At this point you will likely not be able to get close, however, this is when you can start taking early progress pictures.
If you are struggling to get a good progress picture, we recommend using the timer feature on your camera to ensure that you are not having to balance focus with the camera and the splits.
At this point you will realize just how important warming up will be and how much the prior stretching will aid in getting further down with the front splits.
While not everyone feels comfortable doing progress pictures, they are a great way to see how far you have come and they are great for motivation!
You do not have to start a consistent stretching routine at this point, and we recommend easing yourself in by doing this biweekly stretching and occasional testing of the splits once you are done.
Make sure that you are doing the proper stretches that your body is warmed up.
For example, make sure that your hamstrings are getting warmed up since these are quite at risk when you are stretching this much.
Ensure that you are looking after yourself when you are not practicing your stretching as getting hurt can completely stump your growth and this can be massively discouraging!
In other forms of exercise like weight training, there is an expectation to push yourself and this can help you when it comes to getting results, however, this does not really work when it comes to training your flexibility.
When it comes to pushing your range of motion, this can be incredibly dangerous, so you want to make sure that you are treating your body well! Once you feel like you have built yourself up, there are more specific steps you can take!
One of the best ways to improve on your flexibility, and to finally reach the point where you can get into the front splits, is to learn an activity which prioritizes flexibility.
These activities will often have sessions dedicated to improving your flexibility and these can be great at helping you get to your goal.
You will realize that your strength and your mobility are hand in hand, and that if you do too much to make yourself stiff, this will end up limiting your range of motion.
The flexibility prioritizing activities will nearly always have a focus on breathing technique, this is especially prevalent in yoga.
Once you understand how important breathing is, this will help you understand how to better control your flexibility, and not be as tense.
This is also the point we recommend that you start stretching every night so you can keep up the good habit as your body will be more used to the stretching at this point.

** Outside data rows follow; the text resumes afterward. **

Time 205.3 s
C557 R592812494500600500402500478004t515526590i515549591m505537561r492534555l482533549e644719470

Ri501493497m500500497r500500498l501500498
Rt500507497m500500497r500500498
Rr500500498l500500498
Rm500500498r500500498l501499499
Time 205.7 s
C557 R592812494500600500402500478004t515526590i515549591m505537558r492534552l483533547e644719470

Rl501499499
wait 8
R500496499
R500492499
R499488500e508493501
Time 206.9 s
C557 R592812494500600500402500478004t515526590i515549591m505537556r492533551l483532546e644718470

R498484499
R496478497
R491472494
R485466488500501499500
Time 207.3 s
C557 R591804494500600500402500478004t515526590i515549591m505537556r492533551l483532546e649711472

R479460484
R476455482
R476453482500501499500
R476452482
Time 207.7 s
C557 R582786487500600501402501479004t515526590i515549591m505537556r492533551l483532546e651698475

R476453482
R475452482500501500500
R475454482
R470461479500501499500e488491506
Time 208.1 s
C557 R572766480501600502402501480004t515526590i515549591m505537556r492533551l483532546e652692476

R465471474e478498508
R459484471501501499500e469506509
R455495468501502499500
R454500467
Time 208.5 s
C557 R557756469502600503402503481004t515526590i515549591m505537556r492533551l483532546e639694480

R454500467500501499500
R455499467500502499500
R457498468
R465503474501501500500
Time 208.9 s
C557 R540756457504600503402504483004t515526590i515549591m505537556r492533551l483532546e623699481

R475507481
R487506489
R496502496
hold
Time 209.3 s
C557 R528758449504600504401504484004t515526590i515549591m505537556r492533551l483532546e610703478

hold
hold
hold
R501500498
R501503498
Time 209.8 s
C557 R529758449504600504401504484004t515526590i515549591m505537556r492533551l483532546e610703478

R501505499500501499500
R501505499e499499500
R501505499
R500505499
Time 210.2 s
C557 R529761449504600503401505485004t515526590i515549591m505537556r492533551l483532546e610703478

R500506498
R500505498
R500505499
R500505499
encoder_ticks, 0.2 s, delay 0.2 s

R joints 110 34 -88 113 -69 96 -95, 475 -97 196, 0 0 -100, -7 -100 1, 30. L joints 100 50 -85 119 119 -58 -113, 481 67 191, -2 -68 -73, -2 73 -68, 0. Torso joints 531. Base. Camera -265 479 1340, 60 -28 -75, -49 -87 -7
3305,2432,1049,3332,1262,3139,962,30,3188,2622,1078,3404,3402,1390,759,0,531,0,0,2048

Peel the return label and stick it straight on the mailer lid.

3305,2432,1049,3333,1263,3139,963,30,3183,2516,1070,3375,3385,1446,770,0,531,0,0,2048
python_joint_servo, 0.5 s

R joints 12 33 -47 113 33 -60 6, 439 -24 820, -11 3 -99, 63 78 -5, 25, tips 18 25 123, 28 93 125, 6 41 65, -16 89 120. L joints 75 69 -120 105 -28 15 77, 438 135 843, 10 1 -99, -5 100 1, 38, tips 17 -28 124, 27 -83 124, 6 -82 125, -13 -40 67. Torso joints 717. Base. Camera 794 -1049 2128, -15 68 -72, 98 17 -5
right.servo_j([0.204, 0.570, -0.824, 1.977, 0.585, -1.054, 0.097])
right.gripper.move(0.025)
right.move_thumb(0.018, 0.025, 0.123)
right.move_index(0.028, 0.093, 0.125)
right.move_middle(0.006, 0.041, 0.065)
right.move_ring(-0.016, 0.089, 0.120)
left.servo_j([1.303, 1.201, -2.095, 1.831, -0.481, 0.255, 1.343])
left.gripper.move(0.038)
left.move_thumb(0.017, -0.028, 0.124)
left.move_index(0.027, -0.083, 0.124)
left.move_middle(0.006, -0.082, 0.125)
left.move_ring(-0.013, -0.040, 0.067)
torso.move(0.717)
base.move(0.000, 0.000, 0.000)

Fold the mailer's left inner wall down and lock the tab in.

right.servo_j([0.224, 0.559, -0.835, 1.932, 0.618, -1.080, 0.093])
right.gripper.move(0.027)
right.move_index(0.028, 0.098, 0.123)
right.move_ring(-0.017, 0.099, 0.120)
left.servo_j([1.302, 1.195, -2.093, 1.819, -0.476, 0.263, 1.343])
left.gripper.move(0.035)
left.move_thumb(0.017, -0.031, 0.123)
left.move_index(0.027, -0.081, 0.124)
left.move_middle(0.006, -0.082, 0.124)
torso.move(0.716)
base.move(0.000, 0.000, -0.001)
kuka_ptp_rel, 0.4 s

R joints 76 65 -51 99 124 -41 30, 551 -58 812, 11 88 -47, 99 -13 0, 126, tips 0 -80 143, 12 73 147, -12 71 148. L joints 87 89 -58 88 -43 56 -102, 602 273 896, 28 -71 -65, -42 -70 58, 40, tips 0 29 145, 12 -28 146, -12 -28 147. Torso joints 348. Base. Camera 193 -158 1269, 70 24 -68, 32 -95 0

You can use other tools to improve your form like yoga blocks which are massively useful. You will also need to be patient when you are working with your body too.
If you keep testing the splits, then after a few months with consistent training you should be able to make contact and reach the floor with your splits!
Summary – What You Will Learn
Once you first manage to get into the splits it will take a while to warm up to get to this point, but after you keep training, you will be able to do this in as little as 5 minutes, but again, do not rush.
You also want to make sure you understand what good pain and bad pain is when you are stretching, otherwise you could end up hurting yourself.
Also, once you have reached your goal, make sure to keep up the habit by finding a way to incorporate stretching into your routine consistently!